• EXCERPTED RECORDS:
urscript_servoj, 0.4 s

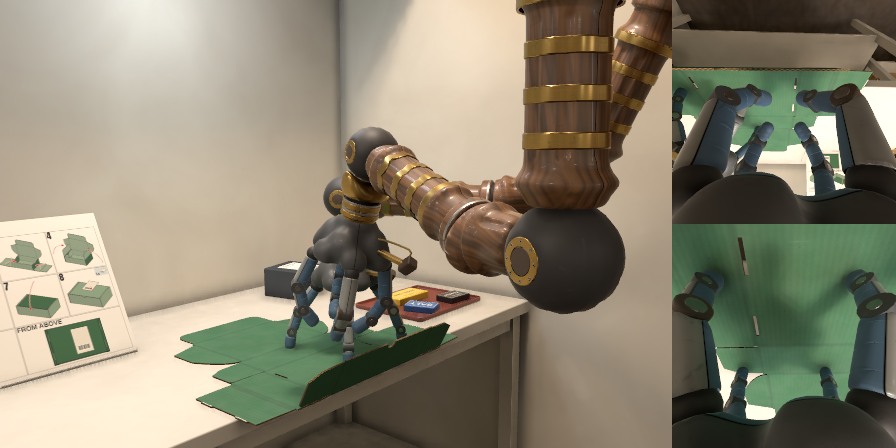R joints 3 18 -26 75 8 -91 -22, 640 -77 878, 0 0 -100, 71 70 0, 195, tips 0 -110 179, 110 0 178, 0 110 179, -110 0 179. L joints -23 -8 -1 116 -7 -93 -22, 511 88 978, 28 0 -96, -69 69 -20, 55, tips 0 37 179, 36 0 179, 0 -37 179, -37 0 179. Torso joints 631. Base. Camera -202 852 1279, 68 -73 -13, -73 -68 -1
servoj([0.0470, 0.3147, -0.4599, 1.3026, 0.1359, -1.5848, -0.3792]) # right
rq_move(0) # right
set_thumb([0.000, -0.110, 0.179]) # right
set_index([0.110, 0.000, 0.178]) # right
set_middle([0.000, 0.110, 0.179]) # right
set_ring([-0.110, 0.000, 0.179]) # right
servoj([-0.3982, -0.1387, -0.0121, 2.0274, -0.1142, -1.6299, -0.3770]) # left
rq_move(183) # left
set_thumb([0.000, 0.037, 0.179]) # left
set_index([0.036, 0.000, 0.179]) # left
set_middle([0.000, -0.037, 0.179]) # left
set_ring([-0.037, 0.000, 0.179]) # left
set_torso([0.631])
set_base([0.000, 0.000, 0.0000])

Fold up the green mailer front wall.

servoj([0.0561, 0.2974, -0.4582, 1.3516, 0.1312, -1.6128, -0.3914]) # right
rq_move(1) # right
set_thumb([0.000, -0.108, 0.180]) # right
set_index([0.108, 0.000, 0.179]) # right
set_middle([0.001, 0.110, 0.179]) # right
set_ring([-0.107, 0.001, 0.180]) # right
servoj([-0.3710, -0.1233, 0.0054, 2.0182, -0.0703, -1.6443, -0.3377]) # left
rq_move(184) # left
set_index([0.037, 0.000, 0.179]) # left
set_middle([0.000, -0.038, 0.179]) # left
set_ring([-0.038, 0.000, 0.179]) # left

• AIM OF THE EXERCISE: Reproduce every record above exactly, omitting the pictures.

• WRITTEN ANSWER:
urscript_servoj, 0.4 s

R joints 3 18 -26 75 8 -91 -22, 640 -77 878, 0 0 -100, 71 70 0, 195, tips 0 -110 179, 110 0 178, 0 110 179, -110 0 179. L joints -23 -8 -1 116 -7 -93 -22, 511 88 978, 28 0 -96, -69 69 -20, 55, tips 0 37 179, 36 0 179, 0 -37 179, -37 0 179. Torso joints 631. Base. Camera -202 852 1279, 68 -73 -13, -73 -68 -1
servoj([0.0470, 0.3147, -0.4599, 1.3026, 0.1359, -1.5848, -0.3792]) # right
rq_move(0) # right
set_thumb([0.000, -0.110, 0.179]) # right
set_index([0.110, 0.000, 0.178]) # right
set_middle([0.000, 0.110, 0.179]) # right
set_ring([-0.110, 0.000, 0.179]) # right
servoj([-0.3982, -0.1387, -0.0121, 2.0274, -0.1142, -1.6299, -0.3770]) # left
rq_move(183) # left
set_thumb([0.000, 0.037, 0.179]) # left
set_index([0.036, 0.000, 0.179]) # left
set_middle([0.000, -0.037, 0.179]) # left
set_ring([-0.037, 0.000, 0.179]) # left
set_torso([0.631])
set_base([0.000, 0.000, 0.0000])

Fold up the green mailer front wall.

servoj([0.0561, 0.2974, -0.4582, 1.3516, 0.1312, -1.6128, -0.3914]) # right
rq_move(1) # right
set_thumb([0.000, -0.108, 0.180]) # right
set_index([0.108, 0.000, 0.179]) # right
set_middle([0.001, 0.110, 0.179]) # right
set_ring([-0.107, 0.001, 0.180]) # right
servoj([-0.3710, -0.1233, 0.0054, 2.0182, -0.0703, -1.6443, -0.3377]) # left
rq_move(184) # left
set_index([0.037, 0.000, 0.179]) # left
set_middle([0.000, -0.038, 0.179]) # left
set_ring([-0.038, 0.000, 0.179]) # left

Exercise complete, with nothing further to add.